[en] Rhodospirillum rubrum S1H is a α-proteobacteria that has the ability to metabolize volatile fatty acids through photoheterotrophic metabolism. R. rubrum was consequently selected by the European Space Agency to colonize the second compartment of its bioregenerative life support system (i.e. MELiSSA loop) and to remove VFA from the effluents produced by the first compartment. Recently we have highlighted new pathways in acetate assimilation in R. rubrum. Here we report, based on bacterial growth and proteomic analysis as well as targeted mutagenesis, a better view of the photoheterotrophic metabolism of butyrate. We also bring new insights in the long-term adaptation of bacterial strains to specific culture conditions.

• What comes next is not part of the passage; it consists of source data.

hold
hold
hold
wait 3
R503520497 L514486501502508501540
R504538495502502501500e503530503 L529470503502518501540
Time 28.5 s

According to quantitative SWATH-MS proteomic analysis, butyrate is first converted into crotonyl-CoA and then into acetyl-coA. Because R. rubrum is an isocitrate lyase lacking organism, an alternative anaplerotic pathway to the well-known glyoxylate cycle should be used to replenish the TCA cycle in intermediates for biosynthesis. We suggest here that the ethylmalonyl-CoA (EMC) pathway and the valine biosynthesis and degradation (VbSD) pathways could be used to convert butyrate into succinate.
Our bacterial growth analysis showed that assimilation of butyrate depends on the amounts of carbonate supplied. In accordance with the observed upregulation of RuBisCO, CO2 fixation is most probably used as a redox balancing reaction necessary to sustain butyrate assimilation.

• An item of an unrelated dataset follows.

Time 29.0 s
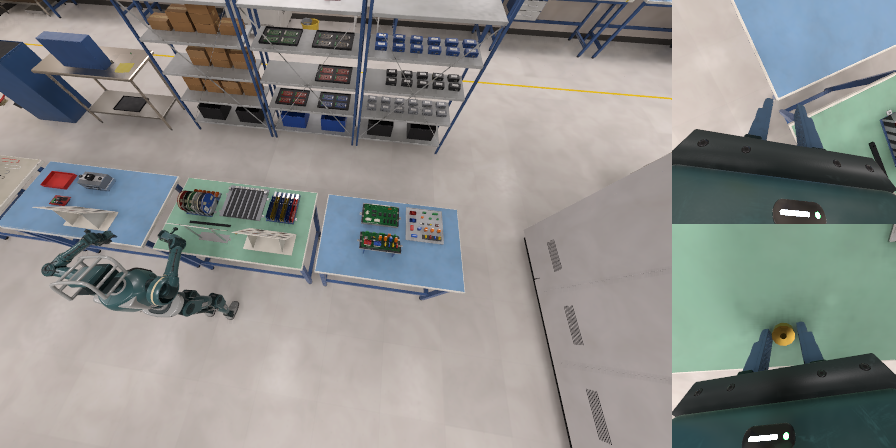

Targeted mutagenesis experiments confirmed the crucial role played by the EMC pathway in the assimilation of acetate, and supported the hypothesis of a second anaplerotic pathway in the butyrate assimilation. These experiments also lead us to consider the presence of multiple copies of the targeted gene, especially in strains maintained in the presence of acetate as carbon source, depicting a probable genetic adaptation to constant specific culture conditions.

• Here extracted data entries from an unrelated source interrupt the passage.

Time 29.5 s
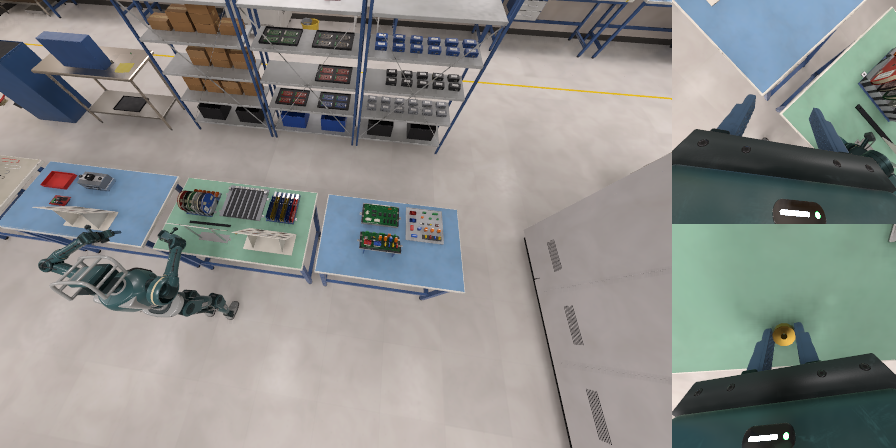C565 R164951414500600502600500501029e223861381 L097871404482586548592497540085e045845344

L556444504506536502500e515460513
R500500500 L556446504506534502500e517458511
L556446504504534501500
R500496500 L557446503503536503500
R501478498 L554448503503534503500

Altogether our data allows better understanding of metabolic pathways involved in VFA photoassimilation in R. rubrum. Consequently, key metabolites or enzymes could be monitored to ensure the stability and the efficiency of the MELiSSA loop during long term space flight.
This research was supported by the European Space Agency and BELSPO via the PRODEX and GSTP budgets.